Commit 330a1eb7 authored by Michael Ellerman's avatar Michael Ellerman Committed by Benjamin Herrenschmidt

powerpc/perf: Core EBB support for 64-bit book3s

Add support for EBB (Event Based Branches) on 64-bit book3s. See the
included documentation for more details.

EBBs are a feature which allows the hardware to branch directly to a
specified user space address when a PMU event overflows. This can be
used by programs for self-monitoring with no kernel involvement in the
inner loop.

Most of the logic is in the generic book3s code, primarily to avoid a
proliferation of PMU callbacks.
Signed-off-by: default avatarMichael Ellerman <michael@ellerman.id.au>
Signed-off-by: default avatarBenjamin Herrenschmidt <benh@kernel.crashing.org>
parent 2ac138ca
...@@ -14,6 +14,8 @@ hvcs.txt ...@@ -14,6 +14,8 @@ hvcs.txt
- IBM "Hypervisor Virtual Console Server" Installation Guide - IBM "Hypervisor Virtual Console Server" Installation Guide
mpc52xx.txt mpc52xx.txt
- Linux 2.6.x on MPC52xx family - Linux 2.6.x on MPC52xx family
pmu-ebb.txt
- Description of the API for using the PMU with Event Based Branches.

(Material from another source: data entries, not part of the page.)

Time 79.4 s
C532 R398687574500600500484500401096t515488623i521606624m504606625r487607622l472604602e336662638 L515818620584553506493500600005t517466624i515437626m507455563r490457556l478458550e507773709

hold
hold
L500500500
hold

qe_firmware.txt qe_firmware.txt
- describes the layout of firmware binaries for the Freescale QUICC - describes the layout of firmware binaries for the Freescale QUICC
Engine and the code that parses and uploads the microcode therein. Engine and the code that parses and uploads the microcode therein.
PMU Event Based Branches
========================
Event Based Branches (EBBs) are a feature which allows the hardware to
branch directly to a specified user space address when certain events occur.
The full specification is available in Power ISA v2.07:
https://www.power.org/documentation/power-isa-version-2-07/
One type of event for which EBBs can be configured is PMU exceptions. This
document describes the API for configuring the Power PMU to generate EBBs,
using the Linux perf_events API.
Terminology
-----------
Throughout this document we will refer to an "EBB event" or "EBB events". This
just refers to a struct perf_event which has set the "EBB" flag in its
attr.config. All events which can be configured on the hardware PMU are
possible "EBB events".
Background
----------
When a PMU EBB occurs it is delivered to the currently running process. As such
EBBs can only sensibly be used by programs for self-monitoring.

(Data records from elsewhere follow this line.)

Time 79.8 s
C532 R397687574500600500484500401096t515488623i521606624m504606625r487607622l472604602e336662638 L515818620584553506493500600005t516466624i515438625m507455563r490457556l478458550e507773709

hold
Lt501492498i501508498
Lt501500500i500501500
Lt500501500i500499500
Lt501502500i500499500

It is a feature of the perf_events API that events can be created on other
processes, subject to standard permission checks. This is also true of EBB
events, however unless the target process enables EBBs (via mtspr(BESCR)) no
EBBs will ever be delivered.
This makes it possible for a process to enable EBBs for itself, but not
actually configure any events. At a later time another process can come along
and attach an EBB event to the process, which will then cause EBBs to be
delivered to the first process. It's not clear if this is actually useful.

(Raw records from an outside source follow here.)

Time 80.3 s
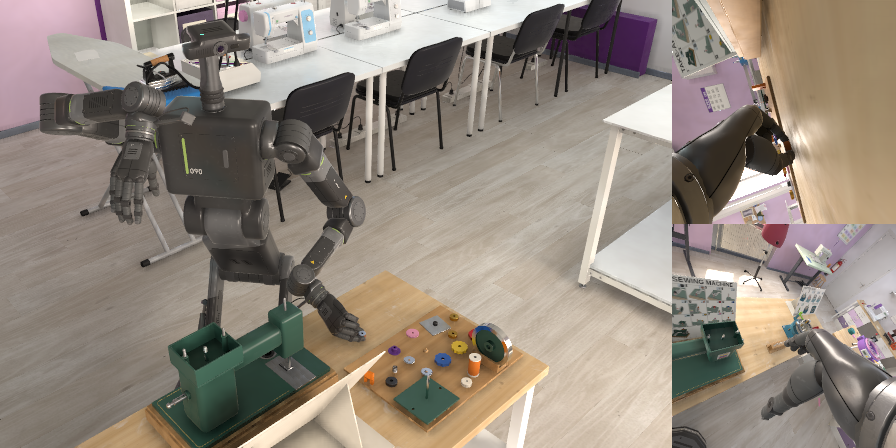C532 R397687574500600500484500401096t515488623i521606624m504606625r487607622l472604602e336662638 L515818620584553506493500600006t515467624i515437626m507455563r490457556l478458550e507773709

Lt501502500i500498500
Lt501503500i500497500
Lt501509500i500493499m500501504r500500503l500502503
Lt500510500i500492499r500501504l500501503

When the PMU is configured for EBBs, all PMU interrupts are delivered to the
user process. This means once an EBB event is scheduled on the PMU, no non-EBB
events can be configured. This means that EBB events can not be run
concurrently with regular 'perf' commands, or any other perf events.
It is however safe to run 'perf' commands on a process which is using EBBs. The
kernel will in general schedule the EBB event, and perf will be notified that
its events could not run.
The exclusion between EBB events and regular events is implemented using the
existing "pinned" and "exclusive" attributes of perf_events. This means EBB
events will be given priority over other events, unless they are also pinned.
If an EBB event and a regular event are both pinned, then whichever is enabled
first will be scheduled and the other will be put in error state. See the
section below titled "Enabling an EBB event" for more information.
Creating an EBB event
---------------------
To request that an event is counted using EBB, the event code should have bit
63 set.
EBB events must be created with a particular, and restrictive, set of
attributes - this is so that they interoperate correctly with the rest of the
perf_events subsystem.
An EBB event must be created with the "pinned" and "exclusive" attributes set.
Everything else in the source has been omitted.